Teaser, summary, work performed and final results

Periodic Reporting for period 1 - DACOMAT (Damage Controlled Composite Materials)

Teaser

Summary

\"Composites are due to their high stiffness and strength combined with low weight, indispensable in structures as wind turbine blades and aircrafts structures. Composites are also frequently used in other applications with demand to strength, light weight and environmental stability as marine structures and pipes. Nevertheless, composites still suffer from being vulnerable to production imperfection and damages from for instance impacts. To increase the use of composites in larger constructions, they need to provide a low life cycle cost based on low cost high throughput production and low need for maintenance. Production of still larger parts at low cost, increase the probability of production imperfections.

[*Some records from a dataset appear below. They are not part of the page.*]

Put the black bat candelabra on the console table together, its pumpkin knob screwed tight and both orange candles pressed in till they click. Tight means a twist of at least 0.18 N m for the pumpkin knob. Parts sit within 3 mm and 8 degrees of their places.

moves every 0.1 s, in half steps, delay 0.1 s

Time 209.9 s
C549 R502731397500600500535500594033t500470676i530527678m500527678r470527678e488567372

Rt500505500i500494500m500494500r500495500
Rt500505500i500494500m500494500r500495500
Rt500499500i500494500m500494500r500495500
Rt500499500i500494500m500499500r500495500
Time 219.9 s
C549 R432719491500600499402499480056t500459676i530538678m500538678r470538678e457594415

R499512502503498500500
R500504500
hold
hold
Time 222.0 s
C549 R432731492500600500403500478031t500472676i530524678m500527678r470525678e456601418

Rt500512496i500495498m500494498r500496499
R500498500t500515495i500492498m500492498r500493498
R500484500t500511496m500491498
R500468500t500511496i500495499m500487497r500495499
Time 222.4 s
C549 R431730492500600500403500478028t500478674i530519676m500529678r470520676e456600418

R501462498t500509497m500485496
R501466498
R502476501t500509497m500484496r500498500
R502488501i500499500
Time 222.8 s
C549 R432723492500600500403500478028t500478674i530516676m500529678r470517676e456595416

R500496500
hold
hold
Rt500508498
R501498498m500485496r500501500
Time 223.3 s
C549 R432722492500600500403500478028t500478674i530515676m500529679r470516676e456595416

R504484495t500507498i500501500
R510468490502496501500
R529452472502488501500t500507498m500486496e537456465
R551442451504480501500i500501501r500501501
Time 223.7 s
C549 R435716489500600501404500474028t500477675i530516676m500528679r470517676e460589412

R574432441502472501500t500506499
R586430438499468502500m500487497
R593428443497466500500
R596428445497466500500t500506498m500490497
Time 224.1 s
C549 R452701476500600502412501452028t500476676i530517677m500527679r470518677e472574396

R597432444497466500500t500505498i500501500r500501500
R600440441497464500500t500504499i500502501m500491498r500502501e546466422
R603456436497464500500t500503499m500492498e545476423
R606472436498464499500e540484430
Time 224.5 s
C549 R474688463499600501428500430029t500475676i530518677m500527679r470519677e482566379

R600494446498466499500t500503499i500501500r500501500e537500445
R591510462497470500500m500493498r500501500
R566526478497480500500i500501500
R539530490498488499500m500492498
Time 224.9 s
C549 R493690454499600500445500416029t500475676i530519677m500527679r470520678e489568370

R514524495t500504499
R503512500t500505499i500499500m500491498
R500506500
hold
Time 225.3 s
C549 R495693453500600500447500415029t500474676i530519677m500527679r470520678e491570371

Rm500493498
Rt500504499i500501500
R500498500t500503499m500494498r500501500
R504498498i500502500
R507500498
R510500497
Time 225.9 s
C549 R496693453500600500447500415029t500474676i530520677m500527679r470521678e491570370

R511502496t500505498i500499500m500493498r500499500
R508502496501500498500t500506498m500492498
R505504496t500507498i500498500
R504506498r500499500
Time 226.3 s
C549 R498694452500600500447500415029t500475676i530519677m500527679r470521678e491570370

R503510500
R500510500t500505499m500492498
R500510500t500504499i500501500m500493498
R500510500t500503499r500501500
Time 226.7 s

To mitigate the effects of this and to reduce the need for costly maintenance and repairs, composites should be made more damage tolerant. Damage tolerant in this context meaning that cracks originating from production imperfections or extreme loadings will not develop to a critical scale.
The overall objective of DACOMAT is to develop more damage tolerant and damage predictable low cost laminated composite materials, aimed for use in large load carrying constructions like bridges, buildings, wind-turbine blades and off-shore structures. The developed materials and condition monitoring solutions will enable composite structures to be designed and manufactured as large parts, allowing for more and larger manufacturing defects and the need for manual inspection to be dramatically reduced.
DACOMAT represents a radical new way of thinking for composite materials by changing the philosophy from \"\"As strong as possible to avoid any cracks\"\" to \"\"Cracks can be tolerated but they should be controlled and stabilised through optimal fracture mechanical material design\"\".
Technically this will be achieved by developing composite materials which upon delamination shows extensive interlaminar fibre bridging and close parallel cracks that provide an increasing fracture energy with increasing crack size. In addition, sensor technology and advanced materials and structural modelling will be developed to enable detection and assessment of damages (structural health monitoring).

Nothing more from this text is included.